Card's bigoted views about gay people are bad enough, but he exacerbates them with seditious and frankly insurrectionist comments about a country that would tolerate gay marriage. In that same treatise, he wrote, "If America becomes a place where the laws of the nation declare that marriage no longer exists … then our allegiance to America will become zero."

In a 2008 column in the Deseret News, he wrote: "How long before married people answer the dictators thus: Regardless of law, marriage has only one definition, and any government that attempts to change it is my mortal enemy. I will act to destroy that government and bring it down."

I still have trouble believing that the same man who wrote fiction full of such empathy and understanding would suggest that a civil war is preferable to legalizing gay marriage.

No, the main reason boycotting Ender's Game is counterproductive is that the theme of the story itself is the best repudiation of everything for which Card has come to stand.

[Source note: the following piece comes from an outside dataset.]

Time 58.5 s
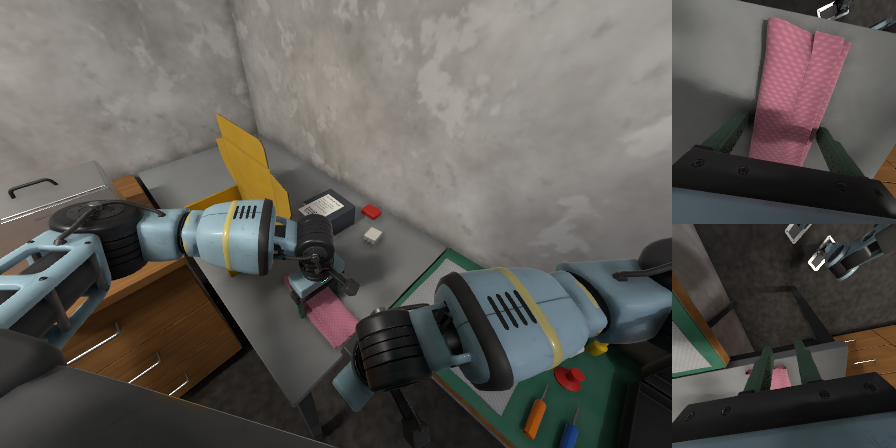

That theme is perhaps best expressed in a passage from the original sequel to Ender's GameSpeaker for the Dead, which was published in 1986. It is a very different kind of book; while Ender Wiggin is still the main character, it is set thousands of years in the future, and the adult Ender has long left his soldier days behind and morphed into a philosopher/prophet. It is, in my opinion, Card's best book; like Ender's GameSpeaker for the Dead won the Hugo and Nebula awards.10 (And unlike Ender's GameSpeaker for the Dead really is unfilmable.)

Toward the end of the book, Ender is talking to a Portuguese Catholic boy named Olhado. Ender says:

"Science refuses to admit any cause except first cause — knock down one domino, the one next to it also falls. But when it comes to human beings, the only type of cause that matters is final cause, the purpose. What a person had in mind. Once you understand what people really want, you can't hate them anymore. You can fear them, but you can't hate them, because you can always find the same desires in your own heart."

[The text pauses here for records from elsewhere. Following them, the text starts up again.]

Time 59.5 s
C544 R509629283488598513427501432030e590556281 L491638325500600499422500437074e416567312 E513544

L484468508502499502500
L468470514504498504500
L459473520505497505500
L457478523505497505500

That's what Ender's Game is all about, really. In order to defeat the buggers, Ender has to figure out their tactics. In order to figure out their tactics, he has to understand them. In order to understand them, he has to stop hating them. Empathy leads the way to victory, but it also leads the way to emotional devastation, because how can you live with yourself if you've defeated an enemy you've grown to love?

Maybe Card decided at some point that the price of empathy was better borne by his characters than by himself. It's hard to hate your enemies when you understand them; it's much easier to go through life holding on to your prejudices by keeping those with whom you disagree at arm's length.